Tip of the Week #227: Be Careful with Empty Containers and Unsigned Arithmetic

Originally posted as TotW #227 on November 16, 2023

Updated 2024-03-11

Index-Based Loops (Still Have Their Uses)

Modern C++ code uses index-based for loops much less often now that range-based for loops are available, but there are still times when we need to use an index while we iterate. Parallel iteration over multiple containers is one such case; another is when we want to process multiple adjacent elements from a single container. In this tip we’ll look at a pitfall for the second of these.

Plausible Code

Let’s start by looking at some code that might be correct:

for (int64_t i = 0; i < v.size() - 1; ++i) {
  ProcessPair(v[i], v[i+1]);
}

This code wisely takes some care to check for valid indexes before calling ProcessPair(), so why do we say that it only “might” be correct? A careful unit test (or almost any fuzz test) will cover the case where v is empty. If the code surrounding our for loop ensures that the for loop is never reached in that case, all is well. But if we execute our loop with an empty v, C++ makes trouble for us.

Unsigned Types to the Unrescue

Recall that our style guide warns against use of unsigned types in C++. The style guide also says

Because of historical accident, the C++ standard also uses unsigned integers to represent the size of containers - many members of the standards body believe this to be a mistake, but it is effectively impossible to fix at this point.

(emphasis added)

Looking carefully, we can see that our example falls afoul of the exact problem discussed in the style guide. When checking whether we have valid v[i] and v[i+1] elements, we are seemingly correct in checking whether i is less than v.size() - 1 given that both elements need to be valid. However, for an empty container v.size() is zero (so far, so good!), but because the type of v.size() is unsigned, when we subtract one from that zero, we don’t get the value -1, but instead we get the maximum value of the given type. Then the check for whether i is less than v.size() - 1 evaluates as true for any small value of i, and so the code will use out-of-bounds indexes for v - yielding undefined behavior.

How Should We Fix This?

Interestingly, if we make the code express its intent a little more directly, our problem goes away.

What do we mean by “express its intent a little more directly”? What is the intent here? The purpose of the loop condition here is to ensure that the indexes i and i + 1 used to index into v are valid.

Given that indexes in C++ are zero-based, we test whether a (non-negative) index i into a container is valid by checking i < v.size(). It would be redundant to check validity of both indexes (though we could do so if we wished): if i + 1 is valid then we know that i is (because i is never negative here). “i + 1 is valid” translates directly into C++ as i + 1 < v.size().
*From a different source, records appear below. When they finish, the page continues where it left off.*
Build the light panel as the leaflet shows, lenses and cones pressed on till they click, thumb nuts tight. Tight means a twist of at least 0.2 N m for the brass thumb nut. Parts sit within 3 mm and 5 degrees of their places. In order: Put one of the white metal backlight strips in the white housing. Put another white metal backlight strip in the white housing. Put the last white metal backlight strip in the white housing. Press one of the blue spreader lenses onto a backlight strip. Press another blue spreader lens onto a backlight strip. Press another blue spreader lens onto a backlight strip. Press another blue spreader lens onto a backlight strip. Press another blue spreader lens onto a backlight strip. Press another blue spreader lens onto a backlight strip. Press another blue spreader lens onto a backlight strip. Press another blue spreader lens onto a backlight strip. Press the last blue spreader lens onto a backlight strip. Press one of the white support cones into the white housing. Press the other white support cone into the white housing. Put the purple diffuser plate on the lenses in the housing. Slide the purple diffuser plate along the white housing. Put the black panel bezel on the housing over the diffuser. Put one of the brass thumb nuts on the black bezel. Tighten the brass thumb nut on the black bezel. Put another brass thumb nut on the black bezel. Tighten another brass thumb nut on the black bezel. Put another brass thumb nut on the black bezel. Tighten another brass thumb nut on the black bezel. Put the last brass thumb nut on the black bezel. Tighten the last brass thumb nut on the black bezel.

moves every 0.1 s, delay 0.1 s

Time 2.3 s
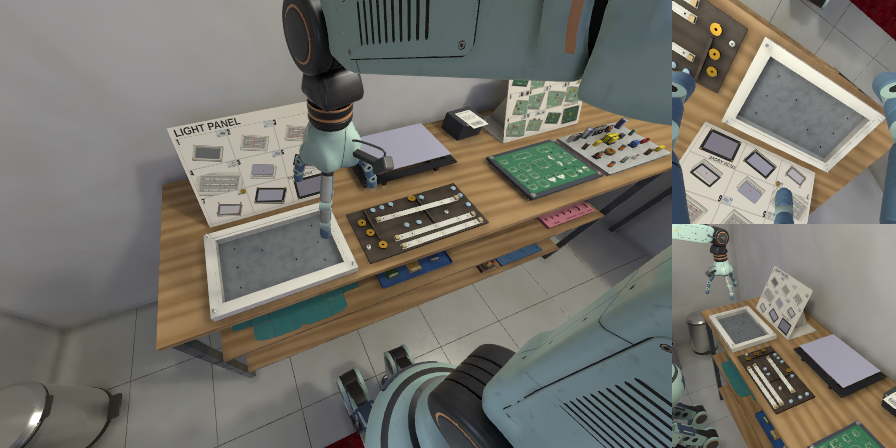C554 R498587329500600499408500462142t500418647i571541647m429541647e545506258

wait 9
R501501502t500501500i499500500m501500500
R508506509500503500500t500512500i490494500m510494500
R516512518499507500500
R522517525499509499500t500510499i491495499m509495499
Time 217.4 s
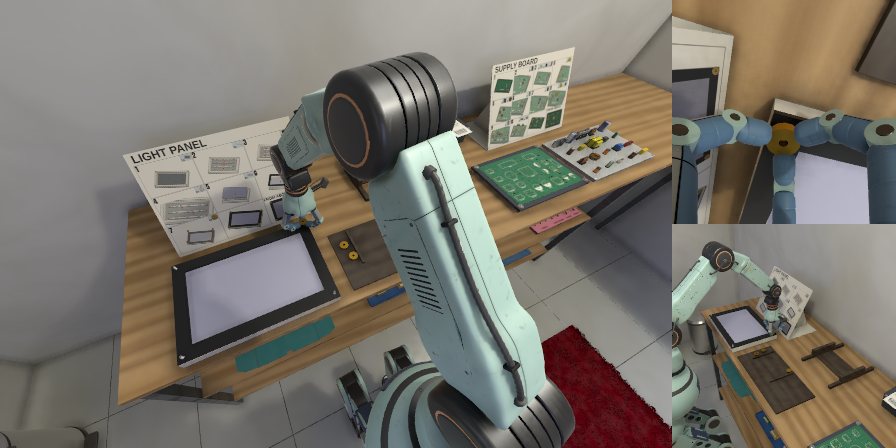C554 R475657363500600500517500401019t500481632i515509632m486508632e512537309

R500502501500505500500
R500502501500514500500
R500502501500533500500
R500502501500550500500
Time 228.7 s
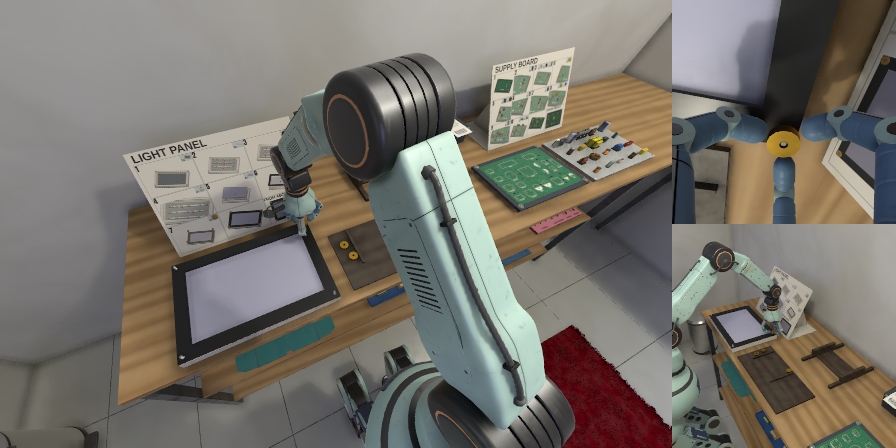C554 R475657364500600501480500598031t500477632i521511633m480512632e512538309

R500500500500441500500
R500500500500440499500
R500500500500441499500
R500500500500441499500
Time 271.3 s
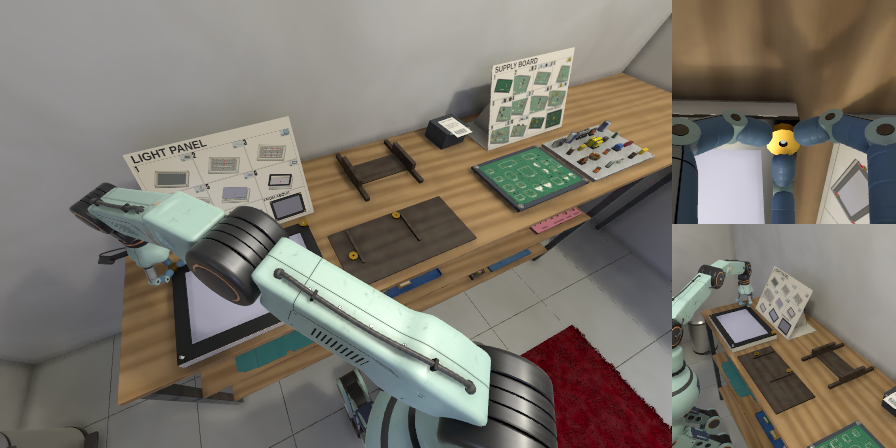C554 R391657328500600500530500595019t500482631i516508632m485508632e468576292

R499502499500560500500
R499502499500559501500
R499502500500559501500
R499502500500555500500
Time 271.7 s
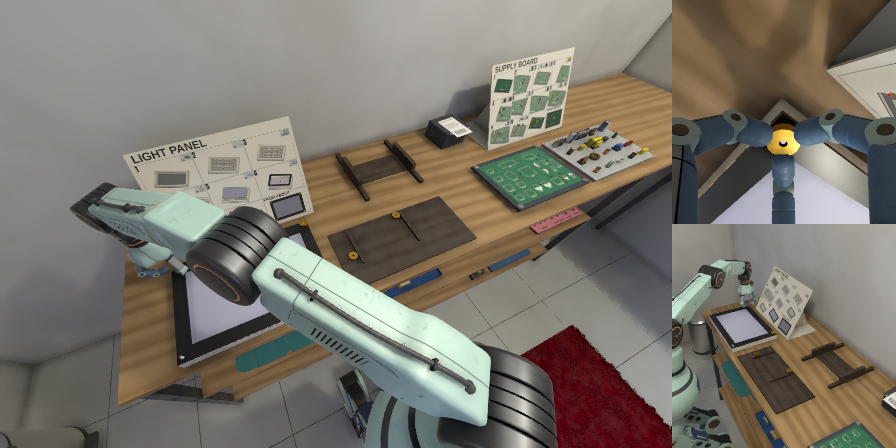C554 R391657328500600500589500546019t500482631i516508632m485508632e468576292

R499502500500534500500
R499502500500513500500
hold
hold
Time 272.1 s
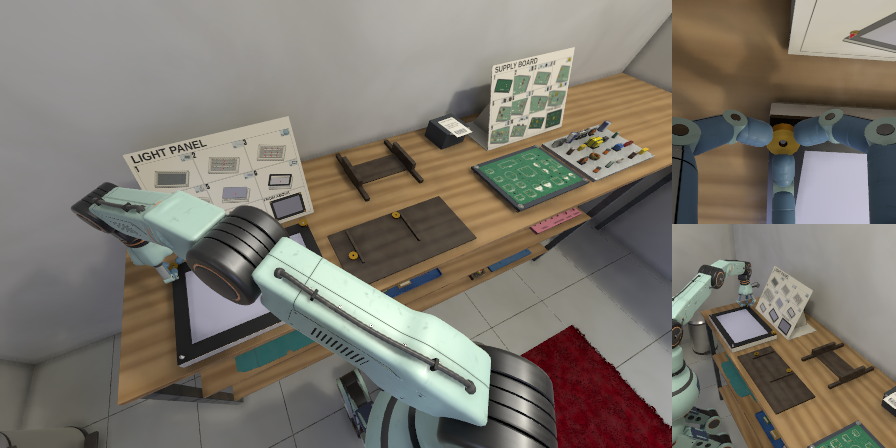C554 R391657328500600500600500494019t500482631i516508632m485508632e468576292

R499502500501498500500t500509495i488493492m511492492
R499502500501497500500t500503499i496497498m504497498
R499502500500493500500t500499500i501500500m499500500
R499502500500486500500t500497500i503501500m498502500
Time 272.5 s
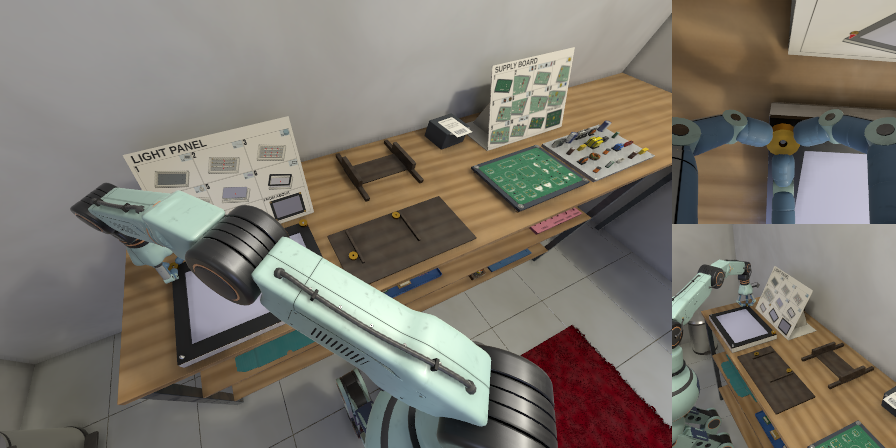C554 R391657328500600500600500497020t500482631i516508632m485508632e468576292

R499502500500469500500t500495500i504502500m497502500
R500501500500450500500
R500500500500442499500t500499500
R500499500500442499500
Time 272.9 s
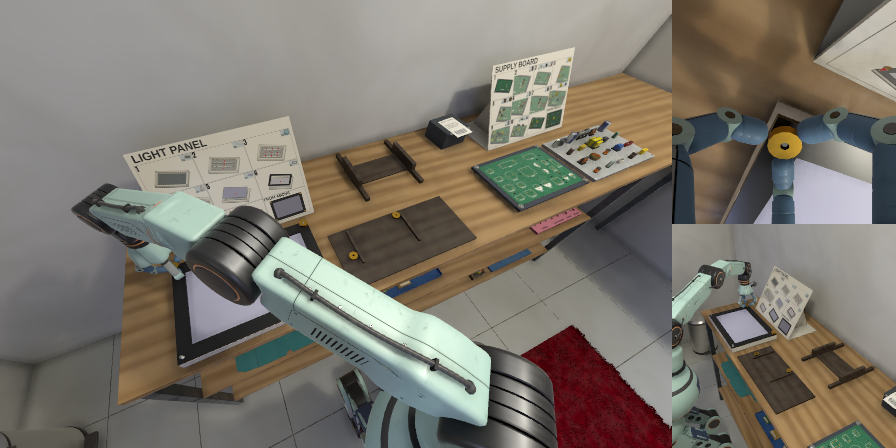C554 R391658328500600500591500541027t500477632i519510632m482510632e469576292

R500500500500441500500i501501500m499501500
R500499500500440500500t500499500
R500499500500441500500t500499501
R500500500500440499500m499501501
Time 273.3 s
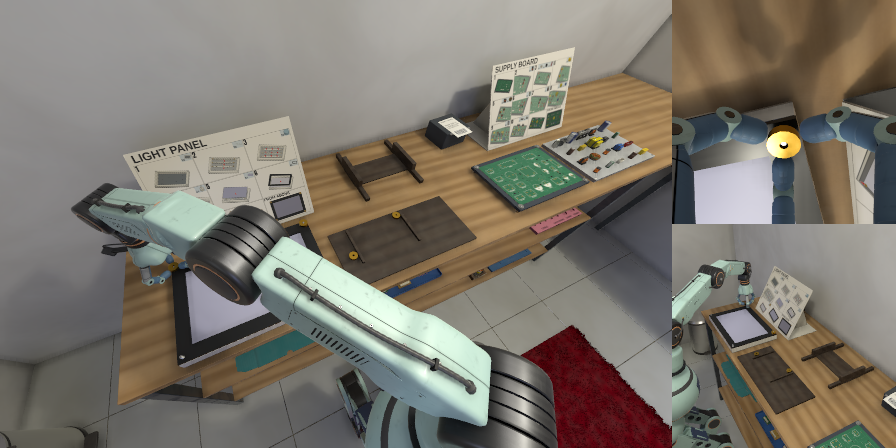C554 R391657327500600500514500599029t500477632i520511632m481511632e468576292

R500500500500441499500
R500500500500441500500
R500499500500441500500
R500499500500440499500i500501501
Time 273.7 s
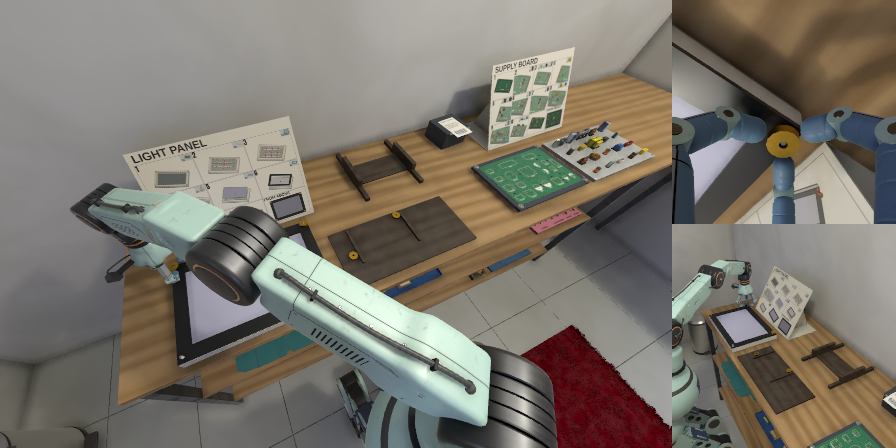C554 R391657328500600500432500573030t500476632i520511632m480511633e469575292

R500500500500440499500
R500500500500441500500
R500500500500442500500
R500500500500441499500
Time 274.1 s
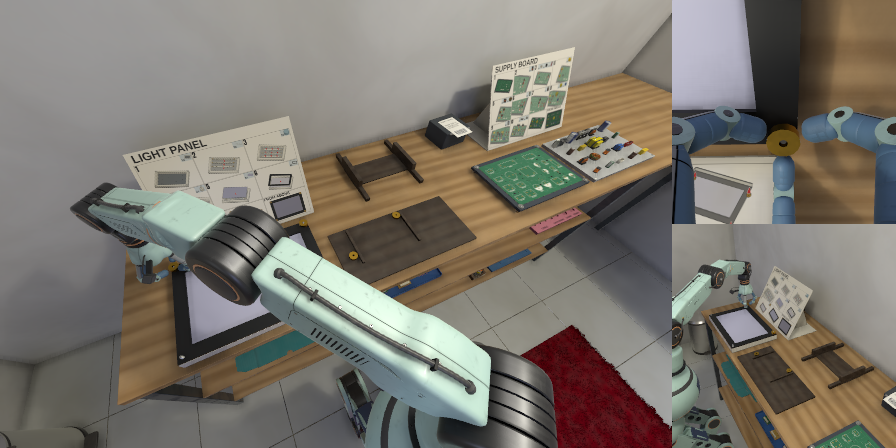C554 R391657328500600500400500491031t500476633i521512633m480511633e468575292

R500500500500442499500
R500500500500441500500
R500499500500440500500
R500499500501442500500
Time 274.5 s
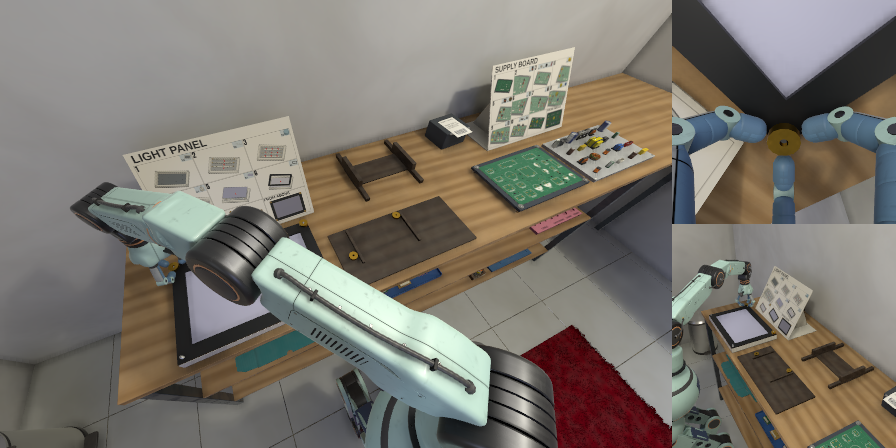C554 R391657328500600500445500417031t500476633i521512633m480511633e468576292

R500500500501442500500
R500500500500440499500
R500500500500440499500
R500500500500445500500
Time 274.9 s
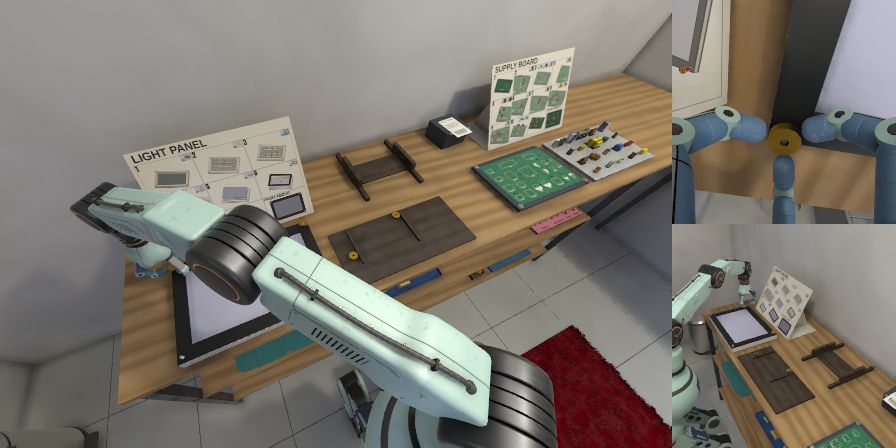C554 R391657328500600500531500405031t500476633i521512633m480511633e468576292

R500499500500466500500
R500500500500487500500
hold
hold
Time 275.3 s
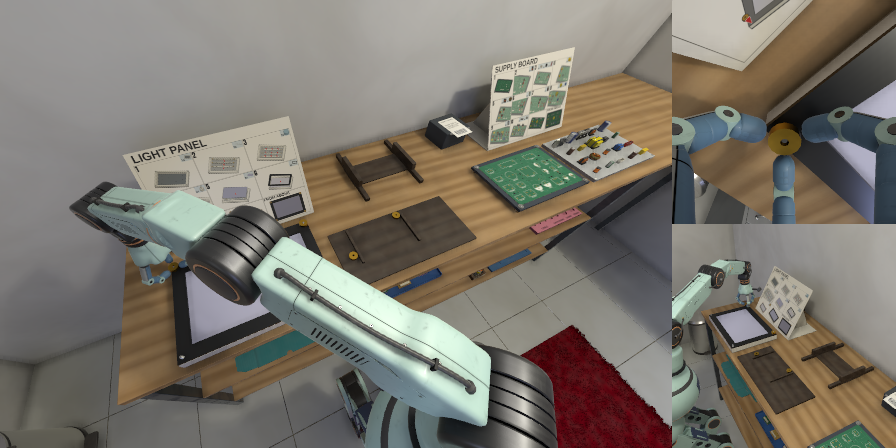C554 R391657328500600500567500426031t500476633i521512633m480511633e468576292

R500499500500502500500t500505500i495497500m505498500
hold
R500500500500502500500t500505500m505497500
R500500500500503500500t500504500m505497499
Our original code i < v.size() - 1 does not have such a direct translation as a statement about the validity of an index.

The rewritten code i + 1 < v.size() looks almost the same as i < v.size() - 1, but it is crucially different in that we never subtract, so we avoid the danger of wrapping around to a huge positive value. Did we swap this for a risk of overflowing when we calculate i + 1? Only if i is already the largest value of its type (int64_t) – so we are safe. This difference is sometimes characterized by noting that the common, useful values of int64_t are a long way away from overflowing, whereas with unsigned types such as uint64_t, the very common value 0 is the smallest value of the type, so it’s much easier to unintentionally wrap around.

Fixed Code, Fuzz Free

With this one small change, our now-robust code looks like this:

for (int64_t i = 0; i + 1 < v.size(); ++i) {
  ProcessPair(v[i], v[i+1]);
}

The indexes into v are clearly safe, without a need to look further afield to know whether v might be empty.

Now we can let our fuzzer loose on the fixed code, and feel warm fuzzy feelings that our for loop is bug-free and reviewer-friendly.

Note: This is just one (robust) way to write this loop; there are many others.

Summary

While our fix doesn’t change many bytes of source code, it touches on a number of ideas:

As the style guide says, be wary of arithmetic on unsigned types in C++.
Remember that container.size() yields an unsigned type.
Prefer code where correctness can be verified as locally as possible.
Try to make code correspond as directly as possible to the underlying intent.